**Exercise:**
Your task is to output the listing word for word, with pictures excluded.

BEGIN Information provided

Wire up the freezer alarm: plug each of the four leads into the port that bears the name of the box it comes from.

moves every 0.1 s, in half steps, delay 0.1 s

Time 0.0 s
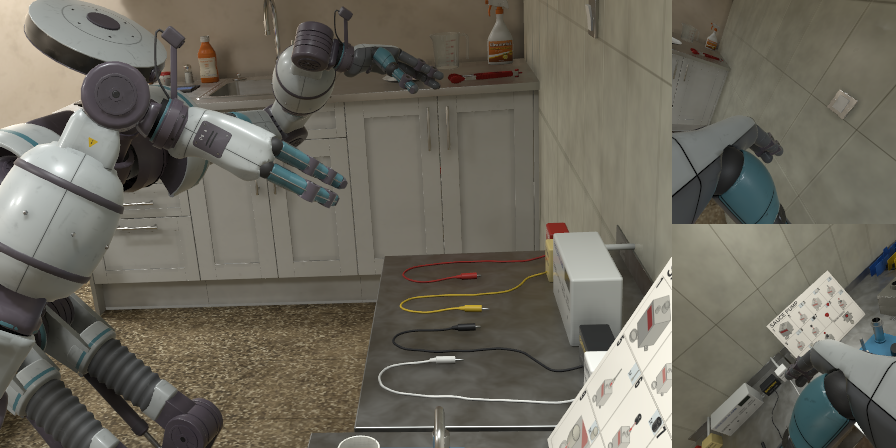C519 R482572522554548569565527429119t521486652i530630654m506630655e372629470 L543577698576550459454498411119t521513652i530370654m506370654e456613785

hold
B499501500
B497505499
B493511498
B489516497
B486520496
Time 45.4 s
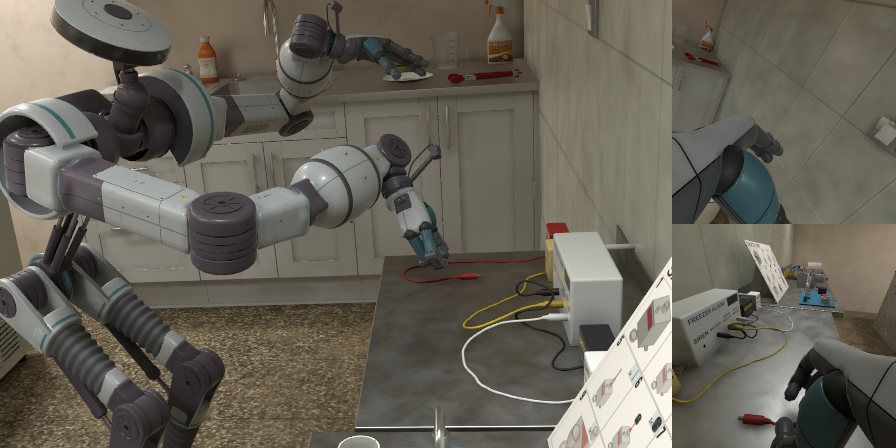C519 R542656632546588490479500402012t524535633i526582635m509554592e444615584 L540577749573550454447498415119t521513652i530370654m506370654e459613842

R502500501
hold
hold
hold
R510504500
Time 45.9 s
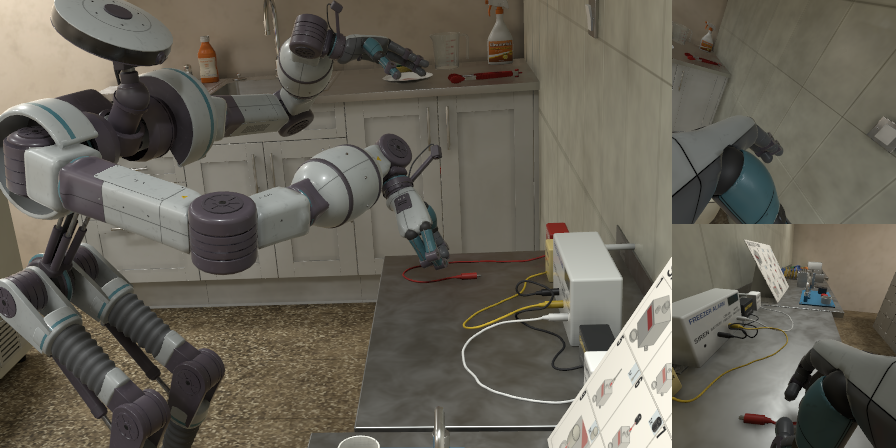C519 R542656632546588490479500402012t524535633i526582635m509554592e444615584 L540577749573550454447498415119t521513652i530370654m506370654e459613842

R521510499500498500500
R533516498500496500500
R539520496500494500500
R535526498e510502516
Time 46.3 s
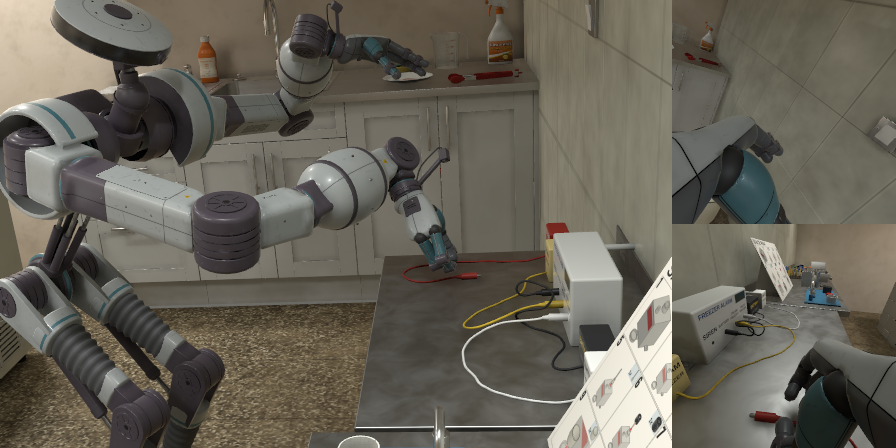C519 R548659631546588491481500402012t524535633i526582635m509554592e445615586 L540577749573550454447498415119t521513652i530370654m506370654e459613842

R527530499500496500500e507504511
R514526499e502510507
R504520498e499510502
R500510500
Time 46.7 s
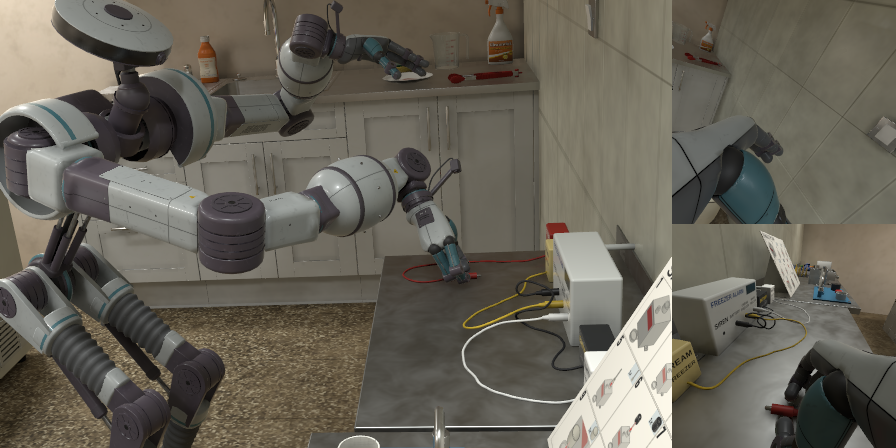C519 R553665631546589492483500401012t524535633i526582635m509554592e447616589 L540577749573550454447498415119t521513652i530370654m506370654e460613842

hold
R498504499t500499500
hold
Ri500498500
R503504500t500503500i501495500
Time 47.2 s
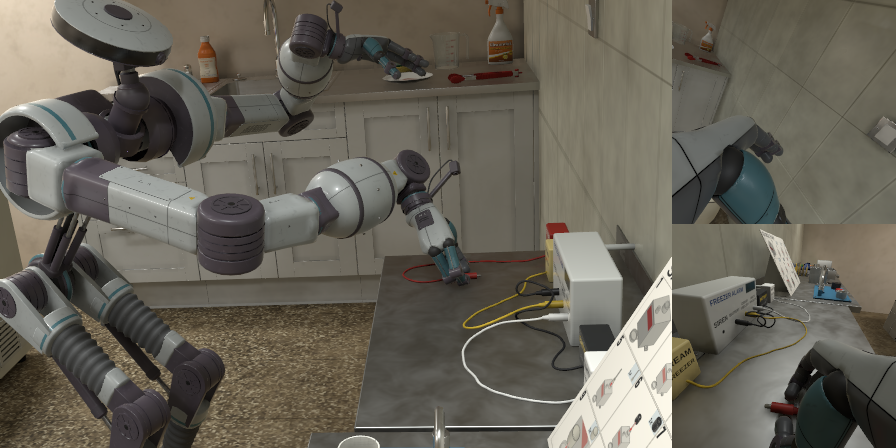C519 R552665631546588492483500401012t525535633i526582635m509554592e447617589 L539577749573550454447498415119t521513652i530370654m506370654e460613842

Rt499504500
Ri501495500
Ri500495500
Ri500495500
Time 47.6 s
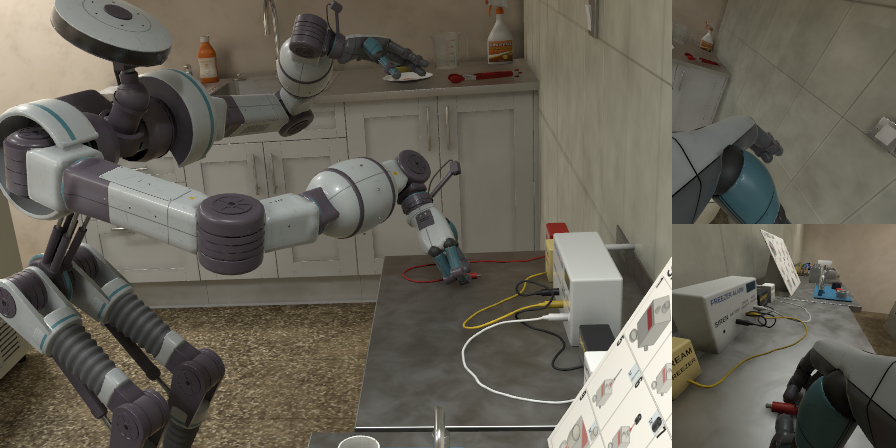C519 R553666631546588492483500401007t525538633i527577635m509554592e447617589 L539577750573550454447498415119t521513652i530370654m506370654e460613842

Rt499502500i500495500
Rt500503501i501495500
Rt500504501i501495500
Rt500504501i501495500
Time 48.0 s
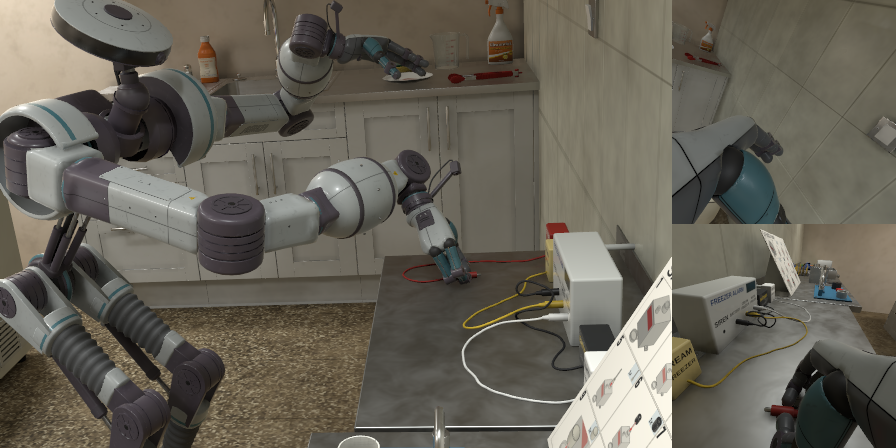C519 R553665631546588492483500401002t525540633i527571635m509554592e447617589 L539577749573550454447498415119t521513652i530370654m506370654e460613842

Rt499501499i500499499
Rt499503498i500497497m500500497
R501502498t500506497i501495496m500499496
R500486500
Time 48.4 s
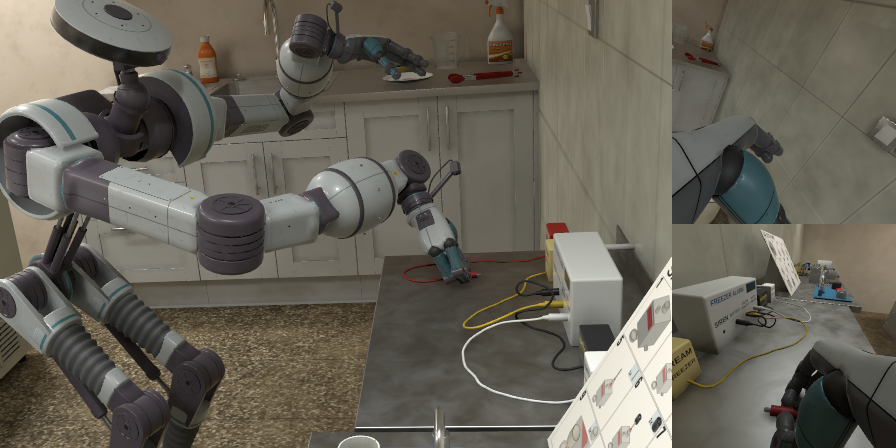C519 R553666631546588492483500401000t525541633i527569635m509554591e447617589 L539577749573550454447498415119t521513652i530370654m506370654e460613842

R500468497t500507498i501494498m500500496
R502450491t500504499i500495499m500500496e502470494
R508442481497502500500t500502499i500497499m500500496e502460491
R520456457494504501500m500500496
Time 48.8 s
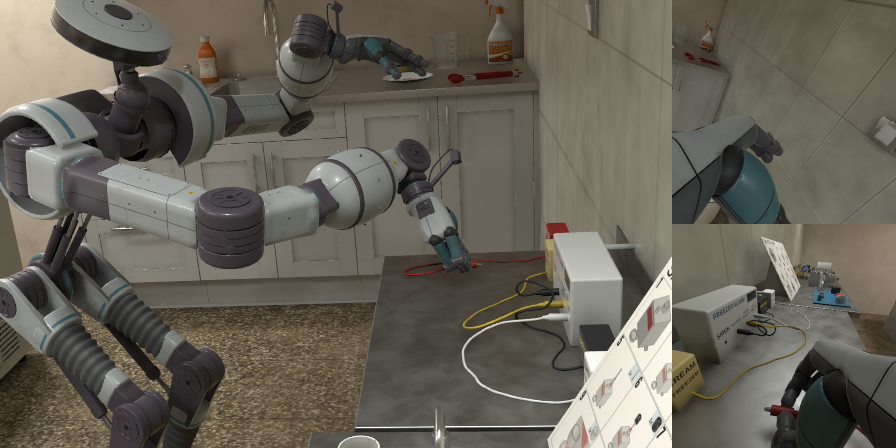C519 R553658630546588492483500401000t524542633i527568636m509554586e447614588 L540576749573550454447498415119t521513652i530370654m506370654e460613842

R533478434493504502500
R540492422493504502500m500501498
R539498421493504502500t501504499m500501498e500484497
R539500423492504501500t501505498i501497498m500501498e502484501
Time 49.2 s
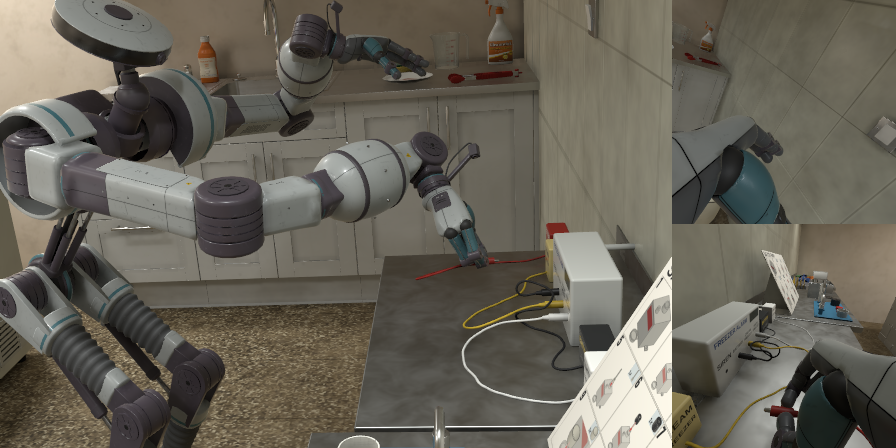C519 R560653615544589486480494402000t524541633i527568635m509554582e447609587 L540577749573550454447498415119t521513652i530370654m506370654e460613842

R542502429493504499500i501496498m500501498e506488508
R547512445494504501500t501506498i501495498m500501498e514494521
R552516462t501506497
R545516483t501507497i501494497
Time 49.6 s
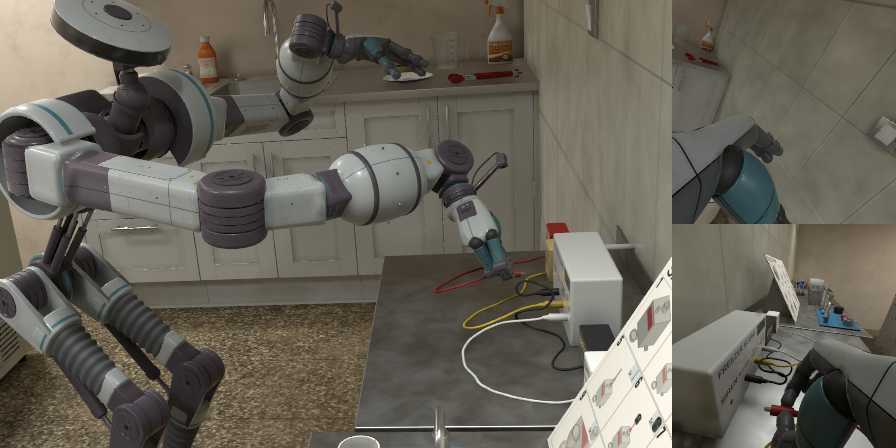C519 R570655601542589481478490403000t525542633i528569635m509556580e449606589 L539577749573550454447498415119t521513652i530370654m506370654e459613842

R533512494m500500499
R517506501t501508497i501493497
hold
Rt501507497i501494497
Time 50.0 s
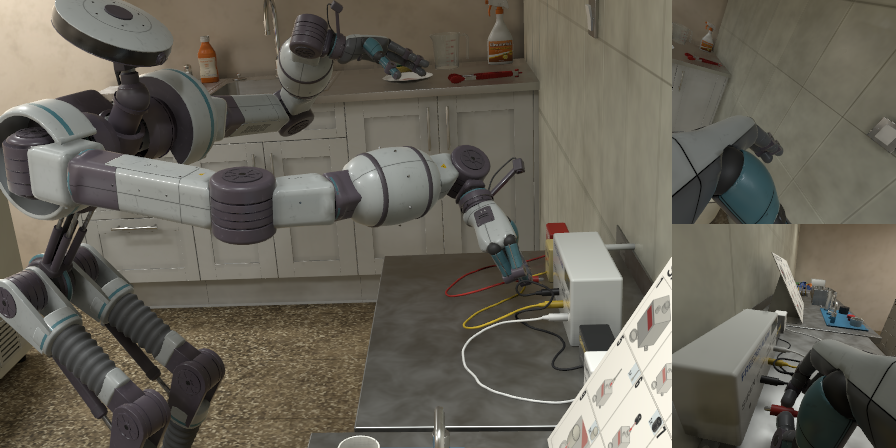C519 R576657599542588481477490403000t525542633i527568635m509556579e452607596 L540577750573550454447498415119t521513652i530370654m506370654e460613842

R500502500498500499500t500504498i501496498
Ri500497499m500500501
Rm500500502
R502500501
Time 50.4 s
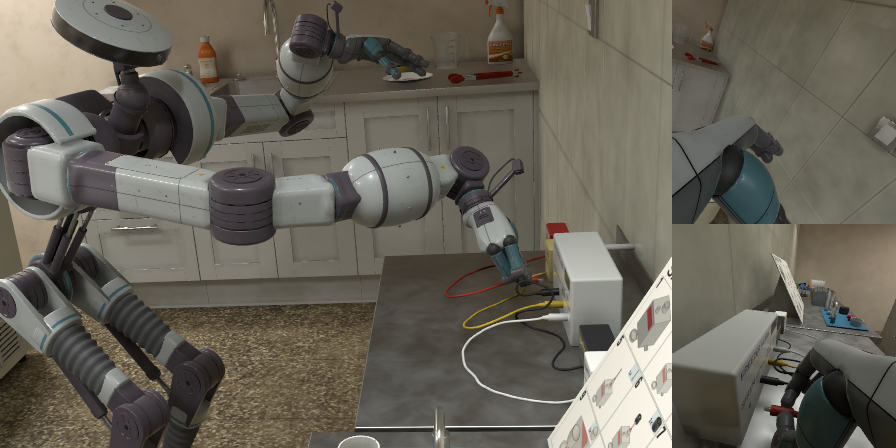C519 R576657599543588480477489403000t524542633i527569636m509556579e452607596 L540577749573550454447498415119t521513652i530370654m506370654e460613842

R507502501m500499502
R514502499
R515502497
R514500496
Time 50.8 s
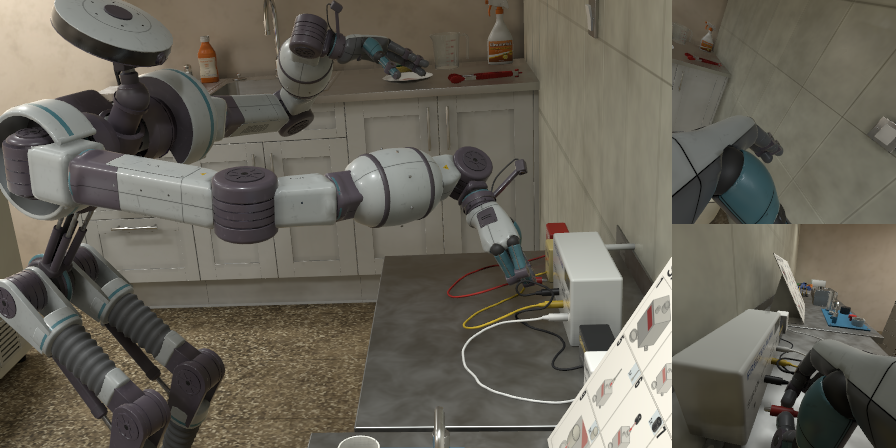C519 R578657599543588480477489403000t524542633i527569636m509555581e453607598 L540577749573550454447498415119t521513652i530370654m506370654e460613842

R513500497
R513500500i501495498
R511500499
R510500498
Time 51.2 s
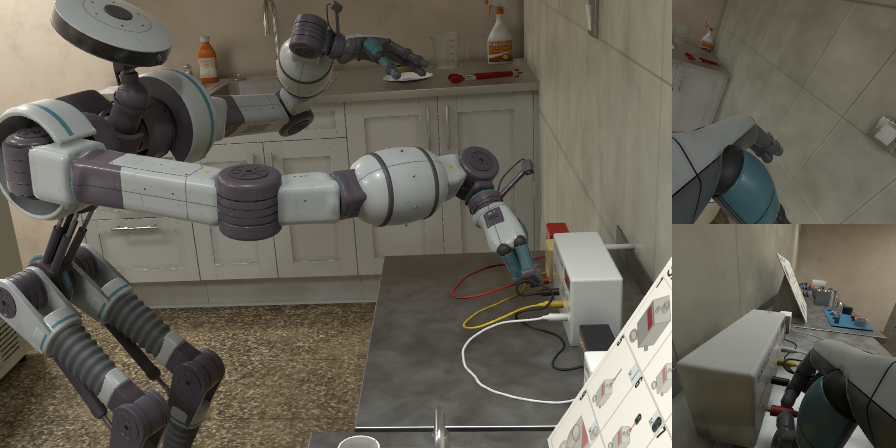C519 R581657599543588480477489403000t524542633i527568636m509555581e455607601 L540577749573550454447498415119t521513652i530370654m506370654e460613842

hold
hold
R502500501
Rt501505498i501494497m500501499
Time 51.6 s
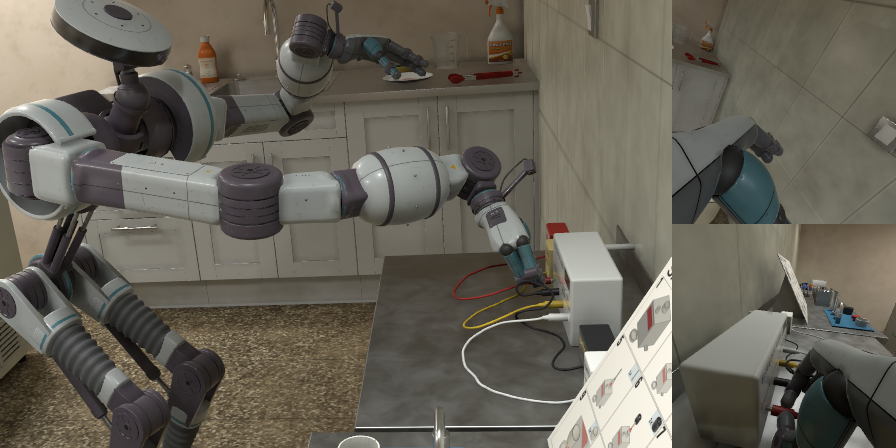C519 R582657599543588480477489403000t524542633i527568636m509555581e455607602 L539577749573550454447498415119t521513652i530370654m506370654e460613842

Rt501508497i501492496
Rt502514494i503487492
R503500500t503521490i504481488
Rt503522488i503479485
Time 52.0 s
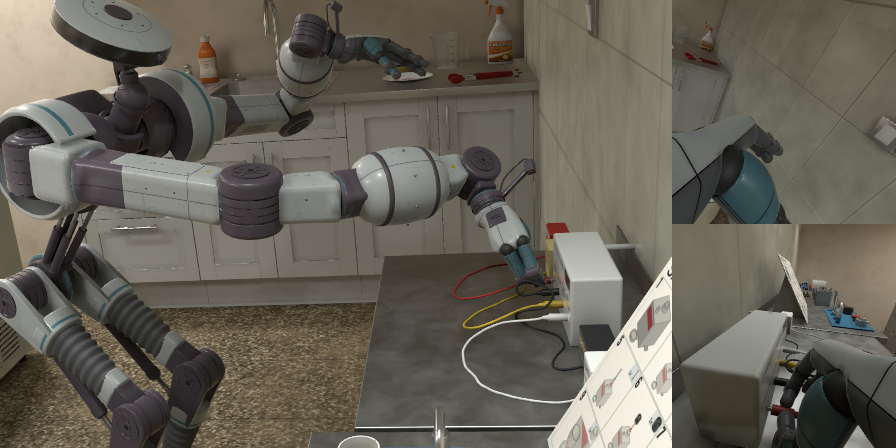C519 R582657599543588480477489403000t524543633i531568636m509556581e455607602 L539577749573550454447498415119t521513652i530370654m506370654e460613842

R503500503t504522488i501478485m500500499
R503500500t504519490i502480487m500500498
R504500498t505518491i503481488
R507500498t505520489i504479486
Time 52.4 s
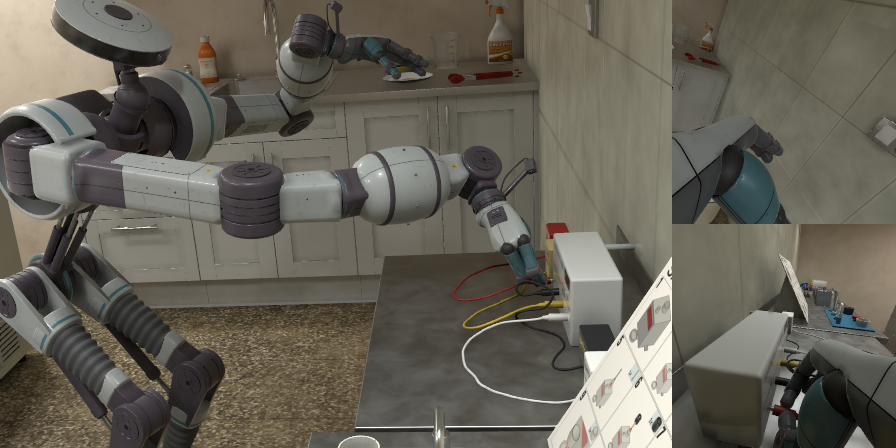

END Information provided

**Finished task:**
Wire up the freezer alarm: plug each of the four leads into the port that bears the name of the box it comes from.

moves every 0.1 s, in half steps, delay 0.1 s

Time 0.0 s
C519 R482572522554548569565527429119t521486652i530630654m506630655e372629470 L543577698576550459454498411119t521513652i530370654m506370654e456613785

hold
B499501500
B497505499
B493511498
B489516497
B486520496
Time 45.4 s
C519 R542656632546588490479500402012t524535633i526582635m509554592e444615584 L540577749573550454447498415119t521513652i530370654m506370654e459613842

R502500501
hold
hold
hold
R510504500
Time 45.9 s
C519 R542656632546588490479500402012t524535633i526582635m509554592e444615584 L540577749573550454447498415119t521513652i530370654m506370654e459613842

R521510499500498500500
R533516498500496500500
R539520496500494500500
R535526498e510502516
Time 46.3 s
C519 R548659631546588491481500402012t524535633i526582635m509554592e445615586 L540577749573550454447498415119t521513652i530370654m506370654e459613842

R527530499500496500500e507504511
R514526499e502510507
R504520498e499510502
R500510500
Time 46.7 s
C519 R553665631546589492483500401012t524535633i526582635m509554592e447616589 L540577749573550454447498415119t521513652i530370654m506370654e460613842

hold
R498504499t500499500
hold
Ri500498500
R503504500t500503500i501495500
Time 47.2 s
C519 R552665631546588492483500401012t525535633i526582635m509554592e447617589 L539577749573550454447498415119t521513652i530370654m506370654e460613842

Rt499504500
Ri501495500
Ri500495500
Ri500495500
Time 47.6 s
C519 R553666631546588492483500401007t525538633i527577635m509554592e447617589 L539577750573550454447498415119t521513652i530370654m506370654e460613842

Rt499502500i500495500
Rt500503501i501495500
Rt500504501i501495500
Rt500504501i501495500
Time 48.0 s
C519 R553665631546588492483500401002t525540633i527571635m509554592e447617589 L539577749573550454447498415119t521513652i530370654m506370654e460613842

Rt499501499i500499499
Rt499503498i500497497m500500497
R501502498t500506497i501495496m500499496
R500486500
Time 48.4 s
C519 R553666631546588492483500401000t525541633i527569635m509554591e447617589 L539577749573550454447498415119t521513652i530370654m506370654e460613842

R500468497t500507498i501494498m500500496
R502450491t500504499i500495499m500500496e502470494
R508442481497502500500t500502499i500497499m500500496e502460491
R520456457494504501500m500500496
Time 48.8 s
C519 R553658630546588492483500401000t524542633i527568636m509554586e447614588 L540576749573550454447498415119t521513652i530370654m506370654e460613842

R533478434493504502500
R540492422493504502500m500501498
R539498421493504502500t501504499m500501498e500484497
R539500423492504501500t501505498i501497498m500501498e502484501
Time 49.2 s
C519 R560653615544589486480494402000t524541633i527568635m509554582e447609587 L540577749573550454447498415119t521513652i530370654m506370654e460613842

R542502429493504499500i501496498m500501498e506488508
R547512445494504501500t501506498i501495498m500501498e514494521
R552516462t501506497
R545516483t501507497i501494497
Time 49.6 s
C519 R570655601542589481478490403000t525542633i528569635m509556580e449606589 L539577749573550454447498415119t521513652i530370654m506370654e459613842

R533512494m500500499
R517506501t501508497i501493497
hold
Rt501507497i501494497
Time 50.0 s
C519 R576657599542588481477490403000t525542633i527568635m509556579e452607596 L540577750573550454447498415119t521513652i530370654m506370654e460613842

R500502500498500499500t500504498i501496498
Ri500497499m500500501
Rm500500502
R502500501
Time 50.4 s
C519 R576657599543588480477489403000t524542633i527569636m509556579e452607596 L540577749573550454447498415119t521513652i530370654m506370654e460613842

R507502501m500499502
R514502499
R515502497
R514500496
Time 50.8 s
C519 R578657599543588480477489403000t524542633i527569636m509555581e453607598 L540577749573550454447498415119t521513652i530370654m506370654e460613842

R513500497
R513500500i501495498
R511500499
R510500498
Time 51.2 s
C519 R581657599543588480477489403000t524542633i527568636m509555581e455607601 L540577749573550454447498415119t521513652i530370654m506370654e460613842

hold
hold
R502500501
Rt501505498i501494497m500501499
Time 51.6 s
C519 R582657599543588480477489403000t524542633i527568636m509555581e455607602 L539577749573550454447498415119t521513652i530370654m506370654e460613842

Rt501508497i501492496
Rt502514494i503487492
R503500500t503521490i504481488
Rt503522488i503479485
Time 52.0 s
C519 R582657599543588480477489403000t524543633i531568636m509556581e455607602 L539577749573550454447498415119t521513652i530370654m506370654e460613842

R503500503t504522488i501478485m500500499
R503500500t504519490i502480487m500500498
R504500498t505518491i503481488
R507500498t505520489i504479486
Time 52.4 s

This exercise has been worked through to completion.